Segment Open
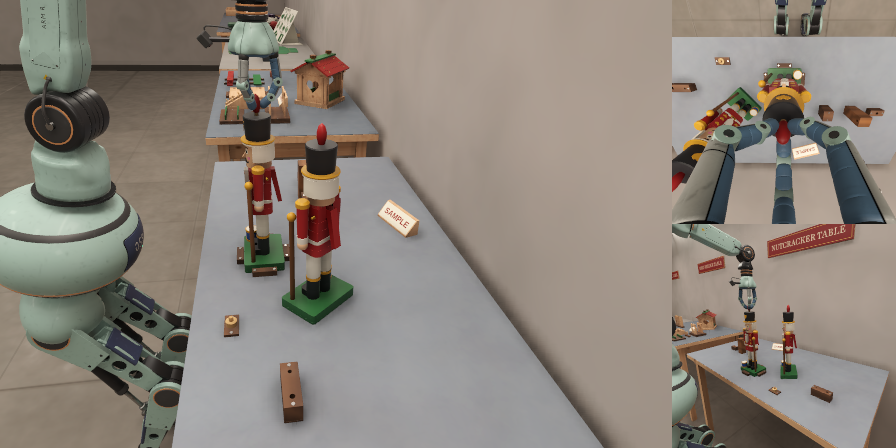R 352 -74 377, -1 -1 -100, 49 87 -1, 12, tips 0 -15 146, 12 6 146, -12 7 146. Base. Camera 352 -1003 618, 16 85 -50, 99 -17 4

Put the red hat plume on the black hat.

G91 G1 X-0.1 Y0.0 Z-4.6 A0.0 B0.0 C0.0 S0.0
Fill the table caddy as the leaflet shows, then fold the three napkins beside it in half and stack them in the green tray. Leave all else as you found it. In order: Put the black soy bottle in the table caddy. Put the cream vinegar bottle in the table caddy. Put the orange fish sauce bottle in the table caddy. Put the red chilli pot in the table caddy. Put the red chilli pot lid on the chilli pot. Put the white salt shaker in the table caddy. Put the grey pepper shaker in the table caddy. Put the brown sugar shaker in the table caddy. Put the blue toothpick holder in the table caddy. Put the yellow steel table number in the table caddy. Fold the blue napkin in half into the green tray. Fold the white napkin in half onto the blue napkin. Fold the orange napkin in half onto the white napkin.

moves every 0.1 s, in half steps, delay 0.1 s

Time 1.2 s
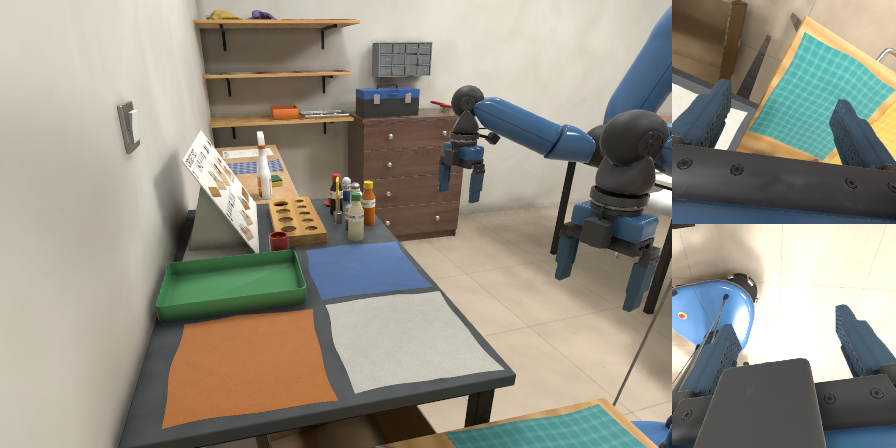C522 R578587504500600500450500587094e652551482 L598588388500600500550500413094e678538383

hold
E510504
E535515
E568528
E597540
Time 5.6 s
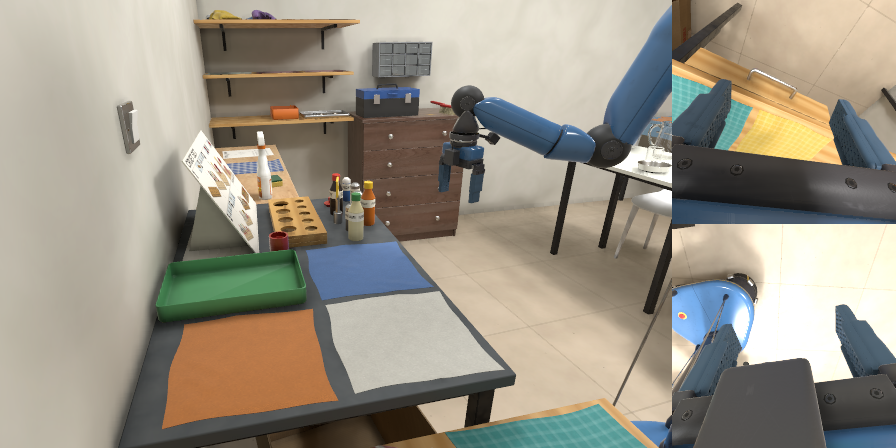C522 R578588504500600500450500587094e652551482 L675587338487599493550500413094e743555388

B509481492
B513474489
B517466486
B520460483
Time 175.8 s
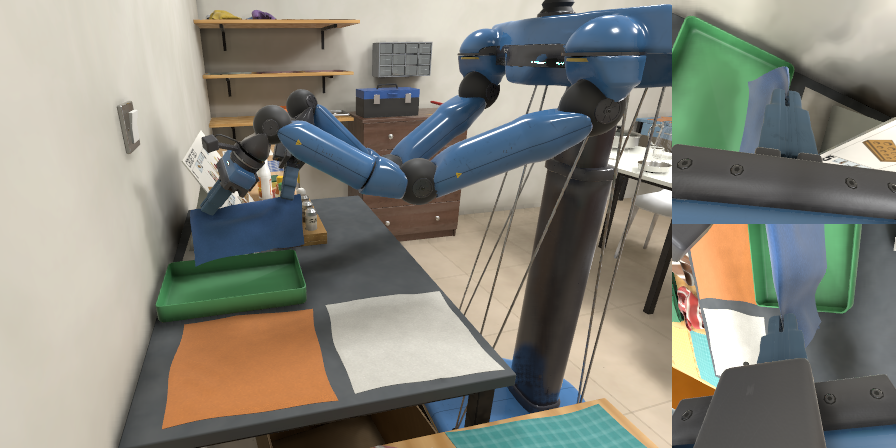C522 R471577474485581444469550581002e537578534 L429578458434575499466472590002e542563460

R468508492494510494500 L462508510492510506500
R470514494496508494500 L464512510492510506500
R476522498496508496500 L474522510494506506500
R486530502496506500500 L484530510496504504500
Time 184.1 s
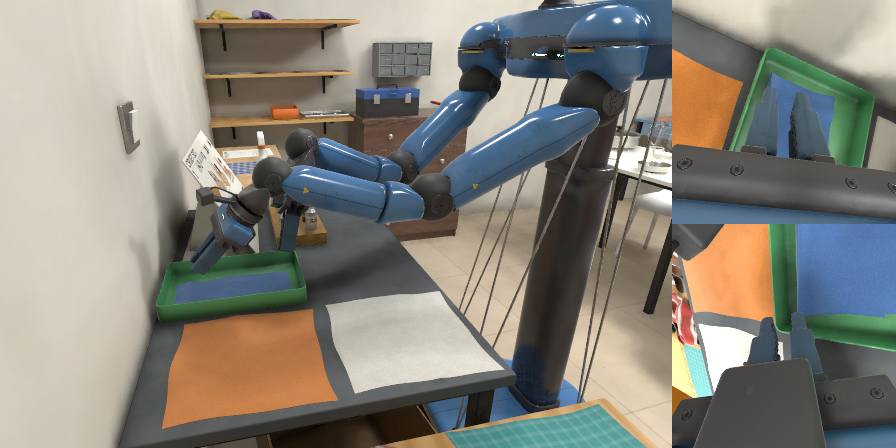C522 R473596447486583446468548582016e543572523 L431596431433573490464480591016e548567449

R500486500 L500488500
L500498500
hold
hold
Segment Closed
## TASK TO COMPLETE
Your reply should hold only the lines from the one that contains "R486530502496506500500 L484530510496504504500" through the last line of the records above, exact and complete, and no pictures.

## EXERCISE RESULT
R486530502496506500500 L484530510496504504500
Time 184.1 s
C522 R473596447486583446468548582016e543572523 L431596431433573490464480591016e548567449

R500486500 L500488500
L500498500
hold
hold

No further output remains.